Scottsdale, Arizona. Anni ‘50.

Un bambino è seduto alla scrivania della sua cameretta. Tra le mani tiene un libro di scuola. Prova a leggerlo, ma le lettere appaiono disordinate, le parole diventano sfuggenti davanti ai suoi occhi. Il ragazzino rimane disorientato e non riesce a trattenere i concetti scritti nella pagina davanti a sé.
Quel bambino è un giovane Steven Spielberg e la confusione delle parole nel libro è dovuta alla sua dislessia, che però gli verrà diagnosticata solo cinquant’anni dopo.Allora il futuro regista, nel silenzio della sua stanza, chiude gli occhi. Nella sua mente le parole si animano, diventano immagini in movimento, raccontano storie chiare e ordinate, racconti che si fissano nella sua memoria.

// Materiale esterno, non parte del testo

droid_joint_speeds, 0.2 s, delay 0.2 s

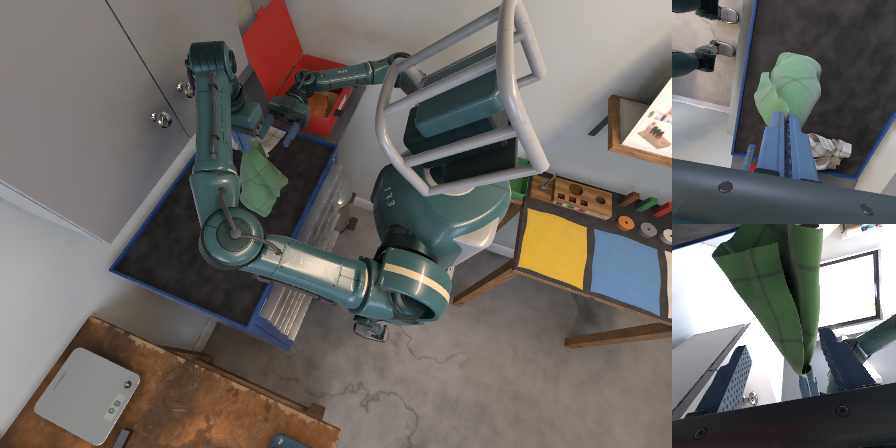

Un giorno, partendo da queste scene nella sua mente, inizierà a usare una vecchia videocamera per raccontare nuove storie. Queste immagini diventeranno non solo il motivo del suo successo, ma il suo modo di capire il mondo, crescere e comunicare. (Se vuoi approfondire, guarda questa intervista a Spielberg sul tema.)
Cosa ci racconta questa storia?
Così come Steven Spielberg utilizza immagini in movimento e storie per interpretare ciò che lo circonda, ognuno di noi ha il proprio modo di vedere il mondo, di ragionare, di imparare. La didattica, oggi più che mai, è chiamata a riconoscere queste differenze all’interno della classe, a sostenerle e valorizzarle. L’insegnamento personalizzato e inclusivo risponde proprio a questa esigenza, garantire a studentesse e studenti di crescere e imparare nel modo più adatto a loro.